We awoke to a stunning sunrise and moonset at 6 am, made some coffee and headed out by 6:45, our goal was to make up for lost time and make Hoopersville by sunset, almost 60 miles!! A bold undertaking for a shakedown cruise but we didn't want to be sailing today with the weather forecast. We turned into the Tred Avon under motor, Alison, my wife at the helm and me down below cooking some bacon and eggs, maintaining 5-6 knots was no challenge at all for the new outboard, she hummed along at one third throttle. As we turned into the Choptank we were greeted with a combination of current, swells, and really bad boat chop. We didn't know there was a rock fish tourney and everyone with a powerboat was gunning for the waters off of Little Choptank where fish were biting. After a half hour of being tossed about it was too much for my wife and she came down with her first bout of sea sickness in over 30 years. Of course, the merriment the night before, 2 cups of strong coffee and a greasy breakfast didn't help either. After about 2 hours we were out of it, had good wind and hoisted the main. Wifey fully recovered.
We made course for the nuke plant at Calvert Cliffs when the wind laid down so we hoisted the big 155. It's a bit oversized for the boat but perfect for a 5-10 kt head wind. After about 2 hours things picked up to a solid 12-15 kt so I put up the 110. Exodus performed beautifully maintaining a steady 5-6 kt. By 2PM were perpendicular to the mouth of the headwaters of the Honga and although we had good wind it was coming due south/southeast which meant we would have to tack the rest of the way. Not enough time for that so we reluctantly took down the sails and motored to the tip of Lower Hooper Island which we reached in a few hours. We were tired of motoring and had a great beam reach so we hoisted sail for the rest of the way to Hoopersville. We reached the dock at Rippon's Harbor at 6 PM on the nose.

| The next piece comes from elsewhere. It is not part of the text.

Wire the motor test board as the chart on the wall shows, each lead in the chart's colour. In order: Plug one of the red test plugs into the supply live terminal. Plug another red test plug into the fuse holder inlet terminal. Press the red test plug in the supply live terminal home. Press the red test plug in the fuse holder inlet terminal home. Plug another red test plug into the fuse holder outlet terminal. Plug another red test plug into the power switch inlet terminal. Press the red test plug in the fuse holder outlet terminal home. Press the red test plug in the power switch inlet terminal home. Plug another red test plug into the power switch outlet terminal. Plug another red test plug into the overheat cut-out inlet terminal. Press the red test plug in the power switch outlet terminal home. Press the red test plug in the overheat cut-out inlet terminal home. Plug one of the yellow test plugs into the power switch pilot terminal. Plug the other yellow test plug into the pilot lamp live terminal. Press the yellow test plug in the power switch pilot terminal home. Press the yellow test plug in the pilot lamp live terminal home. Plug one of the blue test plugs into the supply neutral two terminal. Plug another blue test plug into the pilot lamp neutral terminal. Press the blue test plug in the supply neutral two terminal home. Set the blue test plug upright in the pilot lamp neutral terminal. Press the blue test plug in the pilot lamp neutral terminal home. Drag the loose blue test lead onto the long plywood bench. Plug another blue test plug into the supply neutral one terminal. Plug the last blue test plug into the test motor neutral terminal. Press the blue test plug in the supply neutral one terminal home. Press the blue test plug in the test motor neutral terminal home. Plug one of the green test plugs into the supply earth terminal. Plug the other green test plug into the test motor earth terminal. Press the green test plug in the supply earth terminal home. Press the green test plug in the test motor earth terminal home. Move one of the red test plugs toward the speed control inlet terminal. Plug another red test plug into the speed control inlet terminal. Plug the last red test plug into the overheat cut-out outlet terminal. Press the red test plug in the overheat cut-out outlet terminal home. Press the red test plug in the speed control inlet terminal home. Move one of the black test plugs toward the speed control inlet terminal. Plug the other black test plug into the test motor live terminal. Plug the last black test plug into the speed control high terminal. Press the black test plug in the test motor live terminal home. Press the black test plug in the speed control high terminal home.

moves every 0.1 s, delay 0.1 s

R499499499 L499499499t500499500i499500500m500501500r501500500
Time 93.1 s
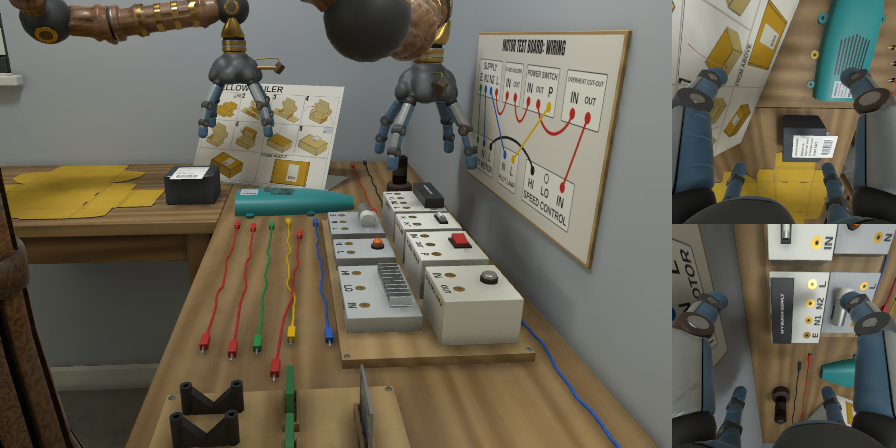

I had made prior arrangements with Rippon's Seafood earlier in the week for a slip and transportation to Old Salties restaurant up the road a piece. So after a quick cleanup and a change of clothes, Jose who lives at the marina gave us the keys to the company van and we headed to dinner. Now folks, I've had good seafood before. I've had great seafood before. But nothing like what we experienced at Old Salties. It was OFF THE HOOK DELICIOUS!! The crab cake was perfect, soft crabs devine, crab imperial made me cry, and the stuffed flounder....well you get the picture. Exhausted, we drove back to the boat and fell into a deep restful sleep.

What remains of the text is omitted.